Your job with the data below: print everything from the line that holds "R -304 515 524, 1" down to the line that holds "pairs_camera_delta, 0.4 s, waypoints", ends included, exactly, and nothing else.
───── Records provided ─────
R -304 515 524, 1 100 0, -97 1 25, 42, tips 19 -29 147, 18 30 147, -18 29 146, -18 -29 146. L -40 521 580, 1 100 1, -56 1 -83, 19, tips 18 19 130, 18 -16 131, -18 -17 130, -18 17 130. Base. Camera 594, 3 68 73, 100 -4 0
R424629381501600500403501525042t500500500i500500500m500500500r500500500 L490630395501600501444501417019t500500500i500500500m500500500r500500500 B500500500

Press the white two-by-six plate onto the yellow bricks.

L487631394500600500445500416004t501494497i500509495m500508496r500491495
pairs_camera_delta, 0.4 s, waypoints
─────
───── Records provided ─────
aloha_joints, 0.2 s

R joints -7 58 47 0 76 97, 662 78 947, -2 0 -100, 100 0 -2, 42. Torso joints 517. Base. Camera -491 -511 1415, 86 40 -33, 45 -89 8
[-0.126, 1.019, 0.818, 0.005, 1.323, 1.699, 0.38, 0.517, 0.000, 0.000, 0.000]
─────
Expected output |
R -304 515 524, 1 100 0, -97 1 25, 42, tips 19 -29 147, 18 30 147, -18 29 146, -18 -29 146. L -40 521 580, 1 100 1, -56 1 -83, 19, tips 18 19 130, 18 -16 131, -18 -17 130, -18 17 130. Base. Camera 594, 3 68 73, 100 -4 0
R424629381501600500403501525042t500500500i500500500m500500500r500500500 L490630395501600501444501417019t500500500i500500500m500500500r500500500 B500500500

Press the white two-by-six plate onto the yellow bricks.

L487631394500600500445500416004t501494497i500509495m500508496r500491495
pairs_camera_delta, 0.4 s, waypoints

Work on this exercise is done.